State in bf is a single array of chars.
If I were you, I'd take a hash of the bf interpreter state on every "]" (or once in rand(1, 100) "]"s*) and assert that the set of hashes is unique.
The second (or more) time I see a certain hash, I save the whole state aside.
The third (or more) time I see a certain hash, I compare the whole state to the saved one(s) and if there's a match, I quit.
On every input command ('.', IIRC) I reset my saved states and list of hashes.
An optimization is to only hash the part of state that was touched.
I haven't solved the halting problem - I'm detecting infinite loops while running the program.
*The rand is to make the check independent of loop period

Infinite loop cannot be detected, but you can detect if the program is taking too much time.
Implement a timeout by incrementing a counter every time you run a command (e.g. <, >, +, -). When the counter reaches some large number, which you set by observation, you can say that it takes very long time to execute your program. For your purpose, "very long" and infinite is a good-enough approximation.

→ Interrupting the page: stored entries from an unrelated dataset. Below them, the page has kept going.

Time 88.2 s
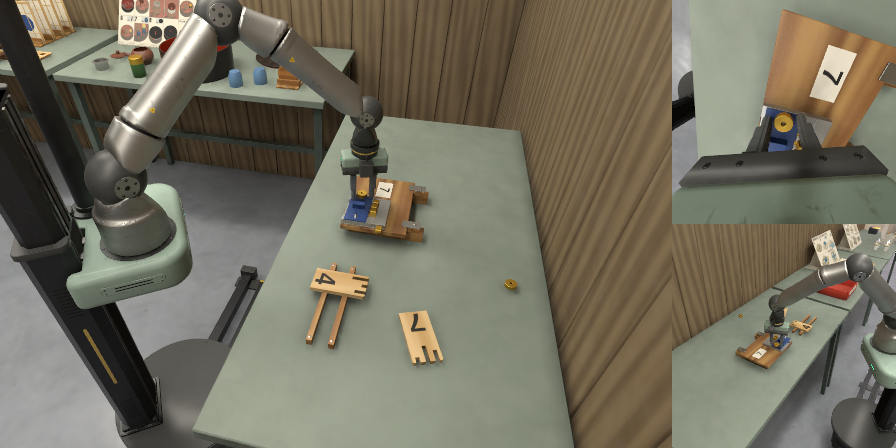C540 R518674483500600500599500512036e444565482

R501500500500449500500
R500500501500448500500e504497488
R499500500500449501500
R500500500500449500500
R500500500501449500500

As already mentioned this is the Halting Problem.
But in your case there might be a solution: The Halting Problem is considering is about the Turing machine, which has unlimited memory.
In case you know that you have a upper limit of memory (e.g. you know you dont use more than 10 memory cells), you can execute your programm and stop it. The idea is that the computation space bounds computation time (as you cant write more than one cell at one step). After you executed as much steps as you can have different memory configurations, you can break. E.g. if you have 3 cells, with 256 conditions, you can have at most 3^256 different states, and so you can stop after executing that many steps. But be careful, there are implicit cells, like the instruction pointer and the registers. You do it even shorter, if you save every state configuration and as soon as you detect one, which you already had, you have an infite loop. This approach is definitly much better in the run time, but therefor needs much more space (here it might be suitable to hash the configurations).

This is not the halting problem, however, it is still not reasonable to try to detect halting even in such a limited machine as a 1000 cell BF machine.
Consider this program:
+[->[>]+<[-<]+]
This program will not repeat until it has filled up the entire of memory which for just 1000 cells will take about 10^300 years.

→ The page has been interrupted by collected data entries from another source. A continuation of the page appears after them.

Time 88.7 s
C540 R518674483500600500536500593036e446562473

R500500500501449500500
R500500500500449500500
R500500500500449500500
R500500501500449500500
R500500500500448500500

If I remember correctly, the halting problem proof was only true for some extreme case that involved self reference. However it's still trivial to show a practical example of why you can't make an infinite loop detector.
Consider Fermat's Last Theorem. It's easy to create a program that iterates through every number (or in this case 3 numbers), and detects if it's a counterexample to the theorem. If so it halts, otherwise it continues.
So if you have an infinite loop detector, it should be able to prove this theorem, and many many others (perhaps all others, if they can be reduced to searching for counterexamples.)
In general, any program that involves iterating through numbers and only stopping under some condition, would require a general theorem prover to prove if that condition can ever be met. And that's the simplest case of looping there is.

Off the top of my head (and I could be wrong), I would think it would be a little bit difficult to detect whether or not a program has an infinite loop without actually executing the program itself.
As the conditional execution of portions of the program depends on the execution state of the program, it will be difficult to know the particular state of the program without actually executing the program.
If you don't require that a program with an infinite loop be executed, you could try having an "instructions executed" counter, and only execute a finite number of instructions. This way, if a program does have an infinite loop, the interpreter can terminate the program which is stuck in an infinite loop.